の若い患者に抗うつ薬を処方する際のあなたの見解を以下のどれが最もよく説明していますかさらに、患者はしばしば”迅速な修正”を要求し、心理療法を追求することに消極的です。 この記事は、一般的な概要であり、任意の医療記事と同様に、治療は、個々の患者によって決定されるべきです。

診断

DSMは、診断を行うために必要な基準を概説しています。 精神的健康状態を診断するための最初のステップは、根底にある病状を除外することであることが何度も強調されてきました。 抑うつ,活動への関心の喪失,主訴でなくてもうつ病が疑われる場合には,スクリーニング検査を考慮する必要がある。

完全な血球数、グルコース、腎臓、肝機能を含む代謝パネル、甲状腺スクリーニングを開始するための基本的な場所です。 これは気分の変更の可能なもとを除外するが、薬物を始める前にベースラインレベルを置くだけでなく、。 何人かの臨床医はまた処置によって尿または血清の毒物学スクリーンを周期的に推薦します。

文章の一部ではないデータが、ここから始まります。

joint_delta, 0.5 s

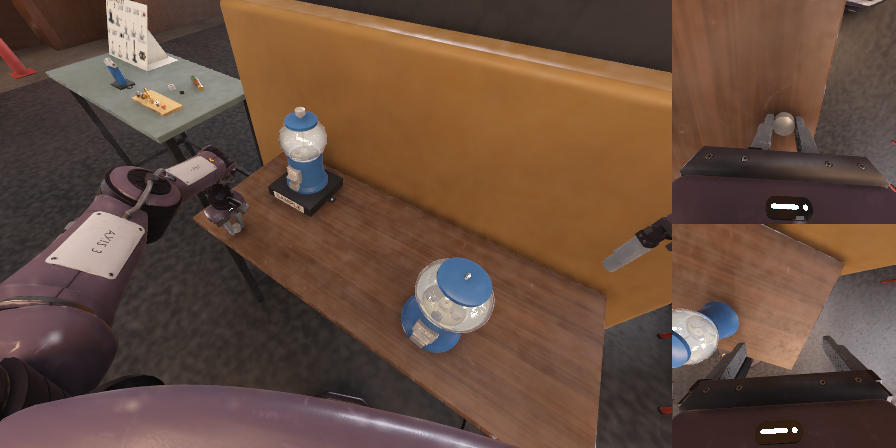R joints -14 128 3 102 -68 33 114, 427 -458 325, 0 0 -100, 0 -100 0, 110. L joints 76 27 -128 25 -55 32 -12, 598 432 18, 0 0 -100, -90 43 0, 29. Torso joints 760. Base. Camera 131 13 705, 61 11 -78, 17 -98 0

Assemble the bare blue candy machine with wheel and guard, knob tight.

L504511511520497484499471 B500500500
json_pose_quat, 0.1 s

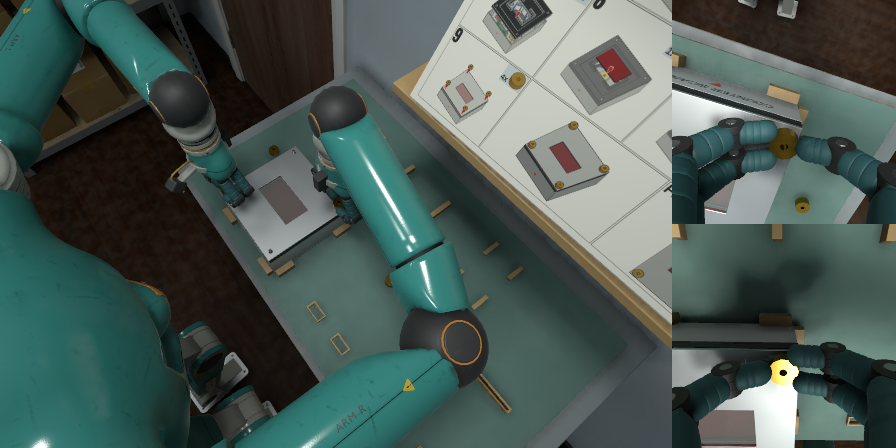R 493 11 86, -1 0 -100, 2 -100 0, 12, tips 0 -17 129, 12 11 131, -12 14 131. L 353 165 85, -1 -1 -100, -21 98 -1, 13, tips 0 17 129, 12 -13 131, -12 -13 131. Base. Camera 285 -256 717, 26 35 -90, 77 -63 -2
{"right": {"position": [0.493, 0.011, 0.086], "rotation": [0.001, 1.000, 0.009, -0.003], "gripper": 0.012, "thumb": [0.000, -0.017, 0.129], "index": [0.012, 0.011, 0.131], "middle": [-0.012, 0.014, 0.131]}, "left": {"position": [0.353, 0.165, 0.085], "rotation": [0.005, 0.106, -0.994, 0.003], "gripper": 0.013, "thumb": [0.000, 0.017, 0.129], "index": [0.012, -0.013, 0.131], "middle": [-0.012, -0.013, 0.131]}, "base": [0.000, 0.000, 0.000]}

MDDの診断基準については、患者は少なくとも九つの症状のうち五つの症状を有していなければならず、五つの症状の一つとして少なくとも抑うつ気分や興味や喜びの喪失を有することが必要である。 他の症状は次のとおりです: 睡眠の変化(過眠症または不眠症)、無価値または過度または不適切な罪悪感、疲労またはエネルギーの喪失、思考または集中または優柔不断の能力の低下、体重または食欲の有意な変化、他の人が観察可能な精神運動の興奮または遅延、および死または自殺念慮の再発思考。

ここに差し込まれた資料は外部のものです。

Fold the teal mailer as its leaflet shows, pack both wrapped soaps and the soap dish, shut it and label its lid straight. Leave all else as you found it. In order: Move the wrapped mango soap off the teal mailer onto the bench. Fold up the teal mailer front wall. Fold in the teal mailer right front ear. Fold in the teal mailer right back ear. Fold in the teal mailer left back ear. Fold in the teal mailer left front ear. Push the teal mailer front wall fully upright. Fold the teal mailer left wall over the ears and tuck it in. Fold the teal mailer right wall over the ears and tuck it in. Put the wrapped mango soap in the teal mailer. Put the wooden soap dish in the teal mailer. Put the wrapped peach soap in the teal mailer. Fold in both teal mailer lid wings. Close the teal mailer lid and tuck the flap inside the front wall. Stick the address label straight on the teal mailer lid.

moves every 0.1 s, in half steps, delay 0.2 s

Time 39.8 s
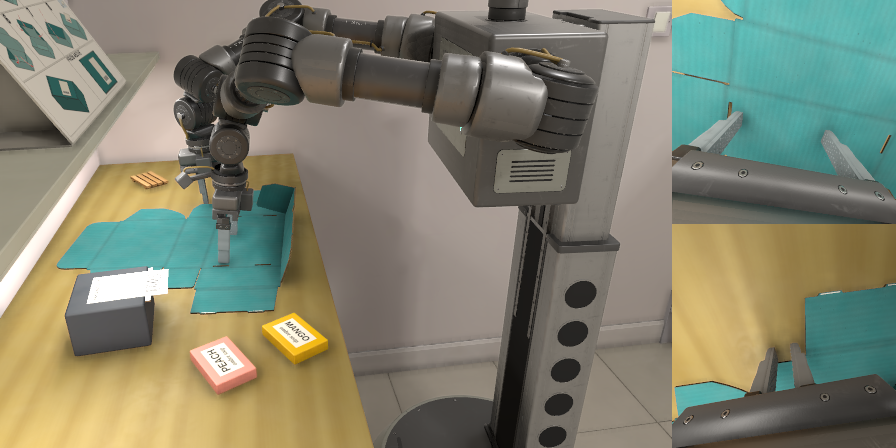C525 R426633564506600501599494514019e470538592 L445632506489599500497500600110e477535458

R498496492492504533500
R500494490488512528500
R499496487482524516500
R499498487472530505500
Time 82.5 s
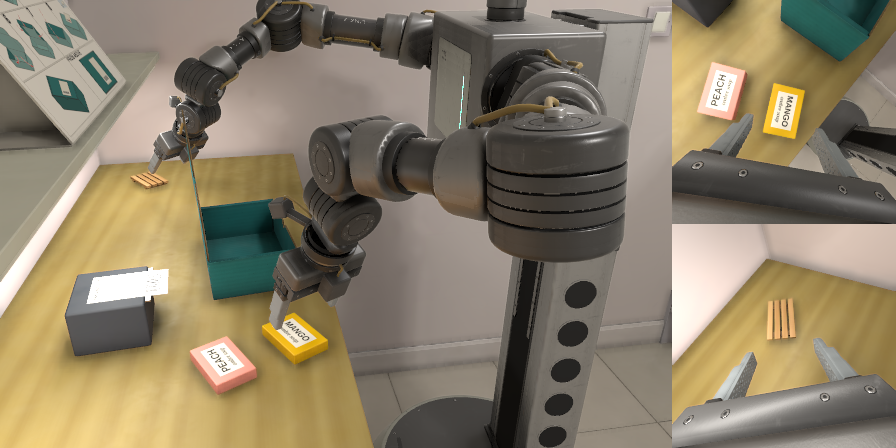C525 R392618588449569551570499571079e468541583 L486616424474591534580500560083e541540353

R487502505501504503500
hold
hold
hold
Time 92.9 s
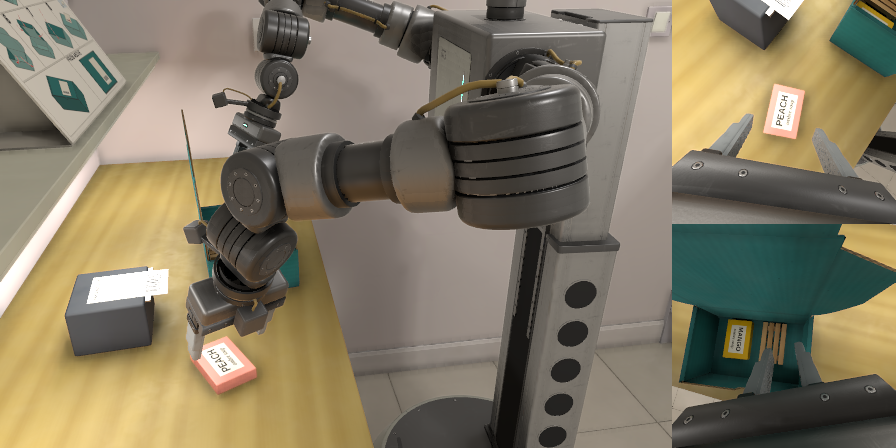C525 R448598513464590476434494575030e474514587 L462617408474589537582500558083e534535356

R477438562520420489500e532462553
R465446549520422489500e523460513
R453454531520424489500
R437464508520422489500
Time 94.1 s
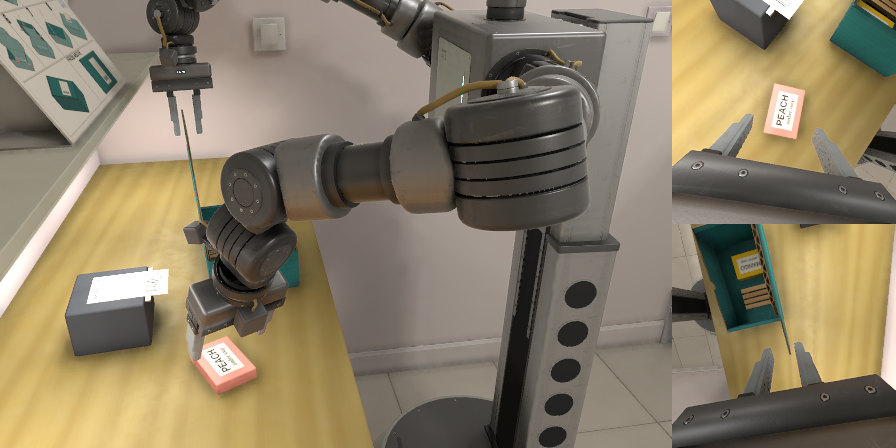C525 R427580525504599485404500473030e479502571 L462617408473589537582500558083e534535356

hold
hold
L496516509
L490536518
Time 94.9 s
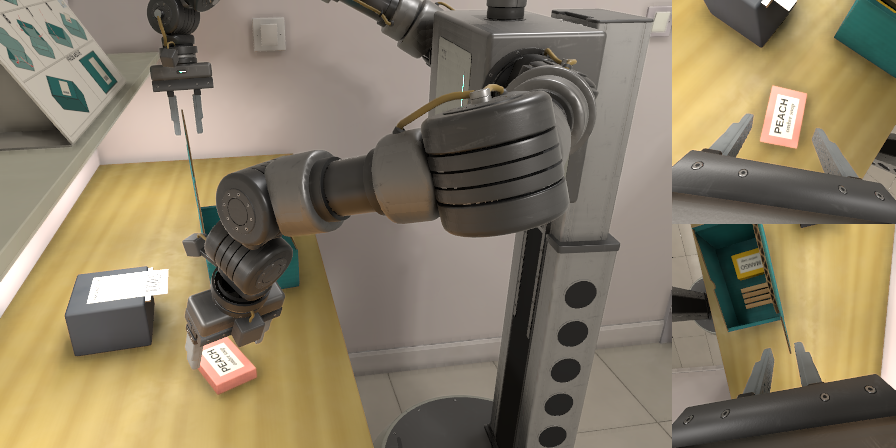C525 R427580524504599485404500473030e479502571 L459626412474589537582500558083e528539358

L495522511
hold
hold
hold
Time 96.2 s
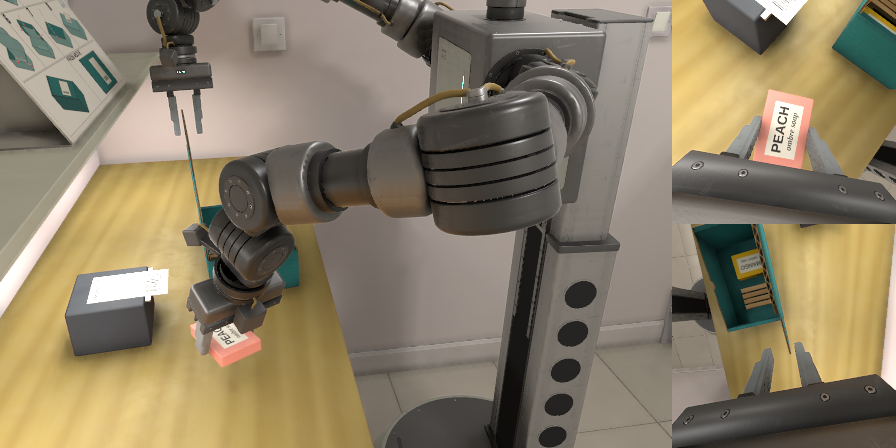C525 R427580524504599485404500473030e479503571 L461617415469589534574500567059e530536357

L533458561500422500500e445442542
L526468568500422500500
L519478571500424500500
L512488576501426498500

これらの症状は総称して基準Aとして知られており、DSM-IVからDSM-5に変更されていませんでした。 彼らはしばしば、睡眠、関心、罪悪感、エネルギー、集中力、食欲、精神運動、自殺念慮のために、頭字語”SIG E CAPS”によって記憶されています。

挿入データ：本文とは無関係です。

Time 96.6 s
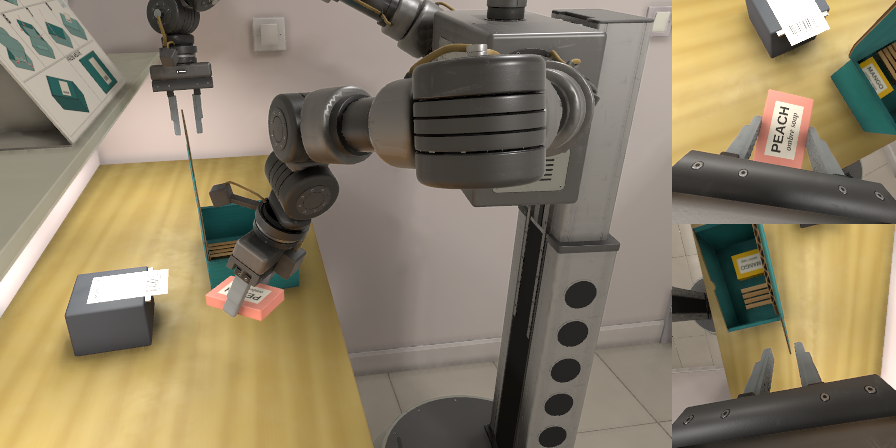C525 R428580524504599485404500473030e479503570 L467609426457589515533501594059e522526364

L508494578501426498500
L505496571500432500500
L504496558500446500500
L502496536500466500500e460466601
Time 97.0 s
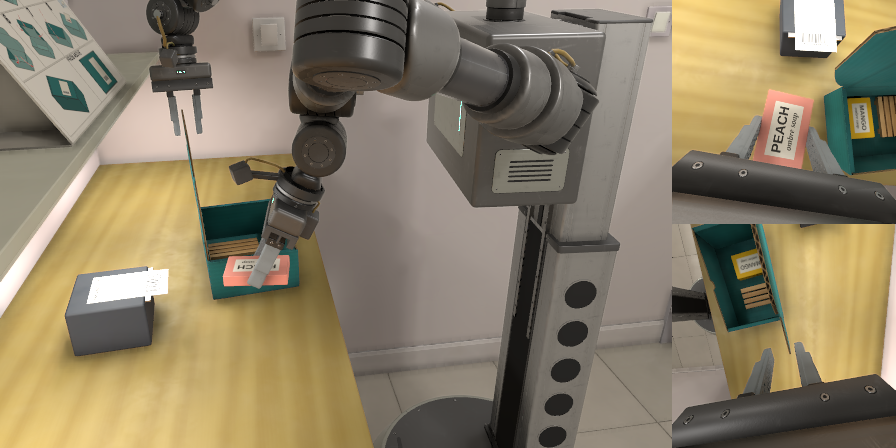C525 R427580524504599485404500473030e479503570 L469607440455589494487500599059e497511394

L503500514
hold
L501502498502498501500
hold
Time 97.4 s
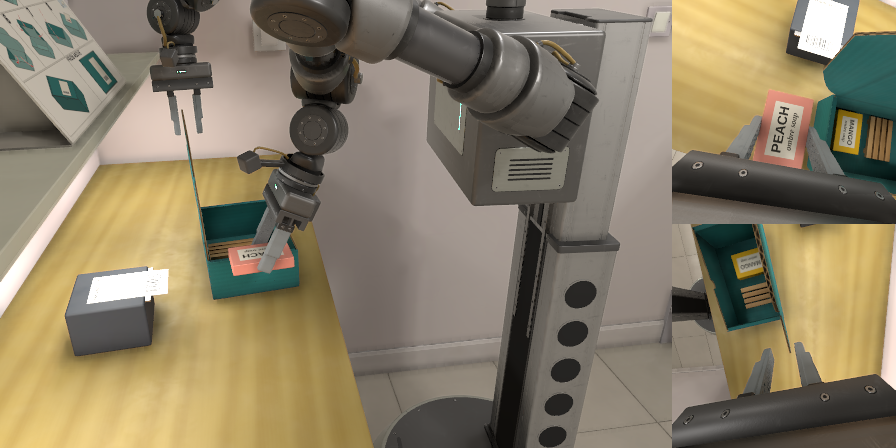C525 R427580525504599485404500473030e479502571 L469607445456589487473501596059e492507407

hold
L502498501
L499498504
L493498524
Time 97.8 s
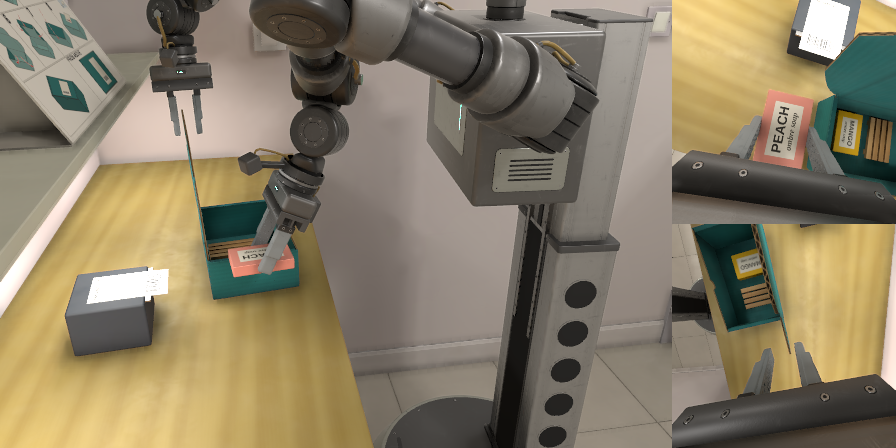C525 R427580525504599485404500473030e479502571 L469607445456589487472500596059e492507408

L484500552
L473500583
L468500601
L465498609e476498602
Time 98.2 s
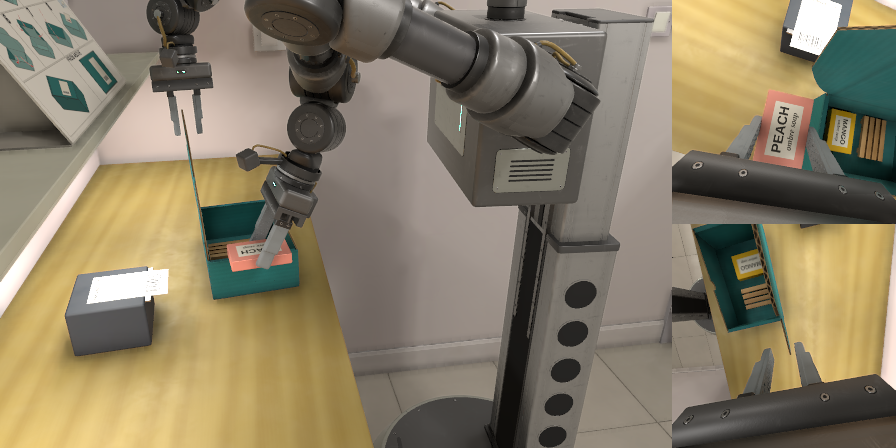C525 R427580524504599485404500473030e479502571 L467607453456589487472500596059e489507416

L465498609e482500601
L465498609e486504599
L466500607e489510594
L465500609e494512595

その他の基準には、臨床的に重大な苦痛または障害を引き起こしなければならない(基準B)、物質使用または他の病状に起因することはできない(基準C)、別の精神的健康状態によってよりよく説明することはできない(基準D)、患者は躁病または軽躁病のエピソードを経験してはならない(基準E)。2

DSM-IVには「死別除外」があり、愛する人を失ってから2ヶ月以内に症状が発生した場合、患者はうつ病と診断することができないと述べていました。 DSM-5では、この除外は除去され、医師は、単に調整反応とは対照的に、喪失後の悲しみのレベルがMDDの診断を正当化するのに十分重要であるかどうかを1

調整反応ではなく、うつ病の”公式”診断を決定する前に、文化的に適切な悲嘆の考慮と障害のレベルを考慮する必要があります。